Certains cherchent à ne pas passer professionnel par le circuit des frères Acariès. Selon eux, ils ont trop de pouvoir et peuvent agir, dans ce système de non concurrence, sur les carrières comme bon leur semble. Ils ont un véritable droit de vie (proposition de combats) ou de mort (plus aucun combat d’organisé). Les boxeurs sont alors en situation de devoir accepter sans négocier. Pour certains la solution se trouve alors dans les circuits étrangers (l’Allemagne mais surtout des Etats-Unis).

« Pour te dire un mec comme C., il est parti aux USA pour l’argent et pour boxer (…) Si je passe pro, je n’irais pas avec les Acaries, j’irais avec un autre truc, je ne m’associerai pas avec un promoteur. Je préfère m’associer avec une télé. » (Amateur INSEP)

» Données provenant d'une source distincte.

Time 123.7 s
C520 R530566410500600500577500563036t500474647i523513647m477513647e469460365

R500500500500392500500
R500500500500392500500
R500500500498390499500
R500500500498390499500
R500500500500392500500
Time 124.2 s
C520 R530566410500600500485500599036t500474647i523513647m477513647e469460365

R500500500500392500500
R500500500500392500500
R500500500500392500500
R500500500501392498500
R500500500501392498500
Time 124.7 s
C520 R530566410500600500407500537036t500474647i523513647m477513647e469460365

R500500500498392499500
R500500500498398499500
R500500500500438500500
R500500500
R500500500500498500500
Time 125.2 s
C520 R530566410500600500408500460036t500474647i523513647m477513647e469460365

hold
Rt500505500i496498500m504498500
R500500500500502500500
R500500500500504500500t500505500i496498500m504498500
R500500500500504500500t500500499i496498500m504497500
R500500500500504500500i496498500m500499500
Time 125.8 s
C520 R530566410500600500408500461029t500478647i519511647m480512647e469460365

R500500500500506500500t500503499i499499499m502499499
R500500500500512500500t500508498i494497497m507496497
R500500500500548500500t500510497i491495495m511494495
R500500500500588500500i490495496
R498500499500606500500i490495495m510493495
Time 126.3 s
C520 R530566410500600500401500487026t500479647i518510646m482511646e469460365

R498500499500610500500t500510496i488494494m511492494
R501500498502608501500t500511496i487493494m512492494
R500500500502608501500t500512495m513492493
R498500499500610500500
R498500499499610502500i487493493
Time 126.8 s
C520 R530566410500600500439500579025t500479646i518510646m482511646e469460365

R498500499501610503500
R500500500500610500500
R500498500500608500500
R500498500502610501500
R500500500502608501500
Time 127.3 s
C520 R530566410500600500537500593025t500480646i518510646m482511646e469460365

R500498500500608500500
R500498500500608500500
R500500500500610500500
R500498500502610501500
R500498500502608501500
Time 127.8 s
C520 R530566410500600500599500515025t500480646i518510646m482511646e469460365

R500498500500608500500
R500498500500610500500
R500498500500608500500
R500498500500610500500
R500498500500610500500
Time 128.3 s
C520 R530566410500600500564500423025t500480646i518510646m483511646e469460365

« Tu sais qu’en France on a un système, que les trois quarts des boxeurs passent avec le même promoteur. Ils ont signé avec eux, ils ont un contrat. Moi j’ai pas signé avec eux. (…) Les seuls qui maintiennent le pouvoir aujourd’hui dans la boxe, c’est Acariès. Sans eux, sans passer par eux, vous faîtes rien. Il faut partir aux Etats- Unis. » (Pro ex INSEP)

Face à cette situation, certains pensent qu’il est du ressort de la fédération de gérer et régler le problème.

« Non mais tu sais, aujourd’hui tant que la fédération, elle n’aura pas compris qu’il faut faire jouer la concurrence, on n’y arrivera pas. Quand tu as qu’une personne qui fait avancer la boxe (…) Je ne fais pas une guerre après eux. Mais je veux dire par là que t’as un monopole aujourd’hui en France. » (Pro ex INSEP) Dans ce contexte la boxe professionnelle est alors présentée par les boxeurs comme un monde dangereux pour eux-mêmes en termes de carrière, de santé et de reconversion.